No sé hacer otra cosa 

—¿Cómo vas con tu novela?

—Lento, pero escribiéndola —responde, optimista.

Se ríe, levanta los hombros como diciendo qué más puedo hacer. Bebe un sorbo de agua, aprieta los ojos como intentando enfocar y sigue:

—Hace como cinco años empecé a escribirla, dos veces me la han rechazado; estoy rescribiéndola. Tengo fe en ella —dice con el entusiasmo de un escritor principiante.

—Dijiste que has estado muy mal con la vista, que tienes dificultades para leer, ¿cómo haces?

—Tengo que estar esperando que venga una secretaria dos veces a la semana porque ella es quien me lee. Por eso tan lenta la novela.

—Bien dijo Juan José Millás que el escritor no puede retirarse.

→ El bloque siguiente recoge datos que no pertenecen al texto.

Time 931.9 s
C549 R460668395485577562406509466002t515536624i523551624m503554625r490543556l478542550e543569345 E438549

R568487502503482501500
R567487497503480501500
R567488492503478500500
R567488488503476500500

—Sí. Un día me encontré con un señor que ya murió…este tipo…este señor que se murió — frunce el ceño, sus ojos miran para adentro, intenta recordar —era un señor que ponía a leer el Ministerio de Educación.

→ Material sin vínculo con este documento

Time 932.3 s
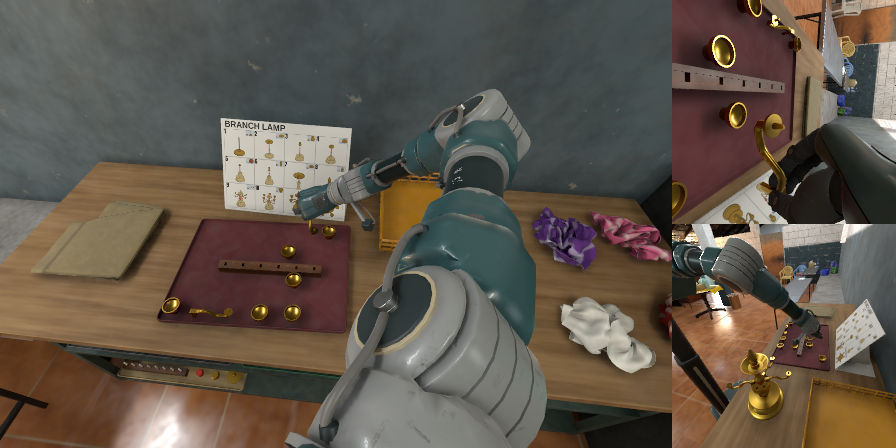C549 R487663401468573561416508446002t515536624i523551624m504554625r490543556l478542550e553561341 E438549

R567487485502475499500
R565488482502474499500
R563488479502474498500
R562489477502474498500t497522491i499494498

No lo puede recordar. Se resigna. Me dice que tenía como 84 años cuando se lo encontró en una feria del libro y tuvieron el siguiente diálogo:

—¿Qué hace maestro?  —le preguntó cordialmente Illán Bacca.

—Escribir —respondió.

—¿Hay alguna editorial interesada?

—Ninguna.

—¿Entonces por qué escribe?

—No sé hacer otra cosa.

Hay un silencio, luce pensativo y dice: “Cuando se escribe a los ochenta años la gente no tiene expectativas en uno”.

—¿Y tú qué piensas?

—Me he divertido reescribiéndola —sonríe.

—¿Va a gustar?

—Bueno, a esta edad la novela puede ser mi canto de cisne o mi graznido de pato.